In the discussion under the https://issues.apache.org/jira/browse/FLINK-12852
there were numerous proper solutions discussed and as for now there is no
consensus how to fix it:
1. Only allocate the minimum per producer, which is one buffer per channel.
This would be needed to keep the requirement similar to what we have at the
moment, but it is much less than we recommend for the credit-based network data
exchange (2* channels + floating)
2a. Coordinate the deployment sink-to-source such that receivers always have
their buffers first. This will be complex to implement and coordinate and break
with many assumptions about tasks being independent (coordination wise) on the
TaskManagers. Giving that assumption up will be a pretty big step and cause
lot's of complexity in the future.
It will also increase deployment delays. Low deployment delays should be a
design goal in my opinion, as it will enable other features more easily, like
low-disruption upgrades, etc.
2b. Assign extra buffers only once all of the tasks are RUNNING. This is a
simplified version of 2a, without tracking the tasks sink-to-source.
3. Make buffers always revokable, by spilling.
This is tricky to implement very efficiently, especially because there is the
logic that slices buffers for early sends for the low-latency streaming stuff
the spilling request will come from an asynchronous call. That will probably
stay like that even with the mailbox, because the main thread will be
frequently blocked on buffer allocation when this request comes.
4. We allocate the recommended number for good throughput (2*numChannels +
floating) per consumer and per producer.
No dynamic rebalancing any more. This would increase the number of required
network buffers in certain high-parallelism scenarios quite a bit with the
default config. Users can down-configure this by setting the per-channel
buffers lower.

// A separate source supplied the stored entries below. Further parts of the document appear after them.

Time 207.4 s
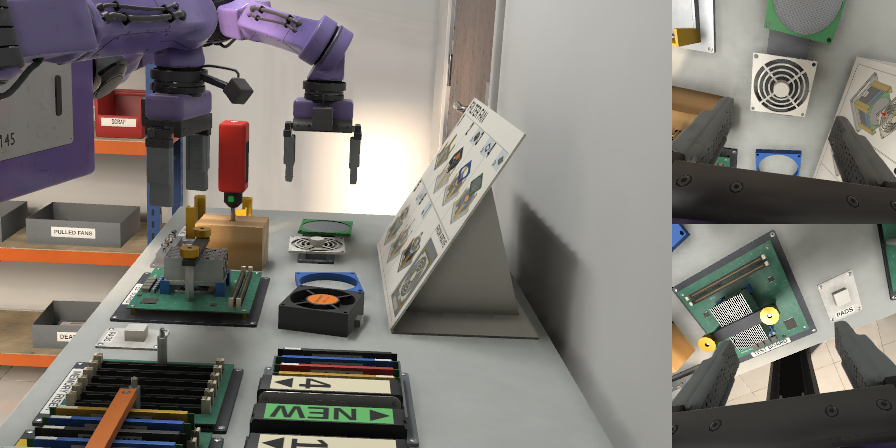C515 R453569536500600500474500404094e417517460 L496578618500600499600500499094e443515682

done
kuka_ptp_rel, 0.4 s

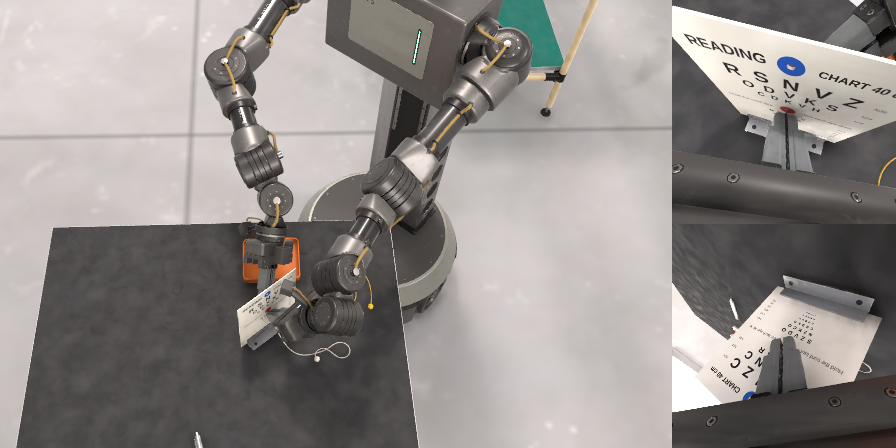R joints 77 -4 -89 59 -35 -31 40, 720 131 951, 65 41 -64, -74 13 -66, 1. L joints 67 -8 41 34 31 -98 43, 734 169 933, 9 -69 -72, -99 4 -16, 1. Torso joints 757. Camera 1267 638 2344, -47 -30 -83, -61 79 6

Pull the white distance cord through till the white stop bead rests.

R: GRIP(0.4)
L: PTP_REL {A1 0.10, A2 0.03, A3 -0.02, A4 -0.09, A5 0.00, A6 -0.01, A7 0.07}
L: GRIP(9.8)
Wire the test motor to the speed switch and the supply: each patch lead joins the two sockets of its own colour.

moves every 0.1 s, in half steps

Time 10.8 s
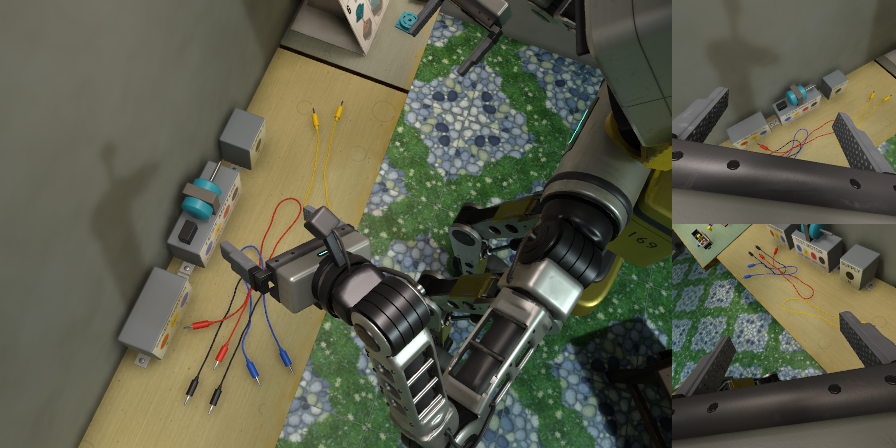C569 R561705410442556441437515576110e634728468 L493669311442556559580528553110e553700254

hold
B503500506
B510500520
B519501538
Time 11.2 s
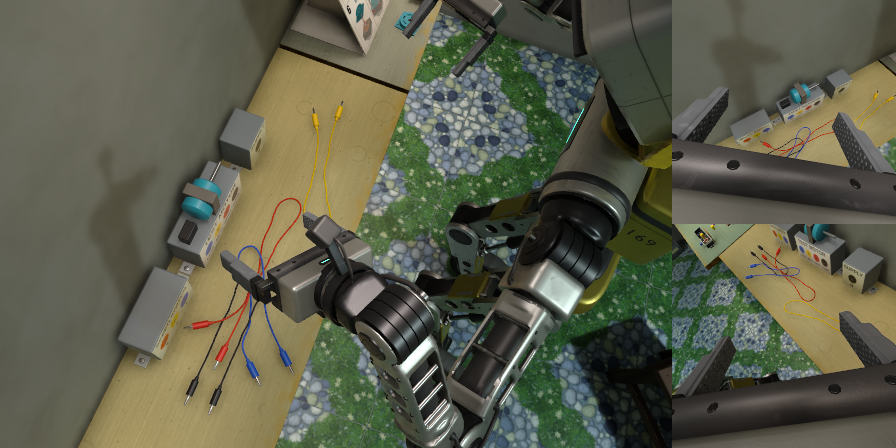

But it would break user setups and require them to adjust the
config when upgrading.
5. We make the network resource per slot and ask the scheduler to attach
information about how many producers and how many consumers will be in the
slot, worst case. We use that to pre-compute how many excess buffers the
producers may take.
This will also break with some assumptions and lead us to the point that we
have to pre-compute network buffers in the same way as managed memory. Seeing
how much pain it is with the managed memory, this seems not so great.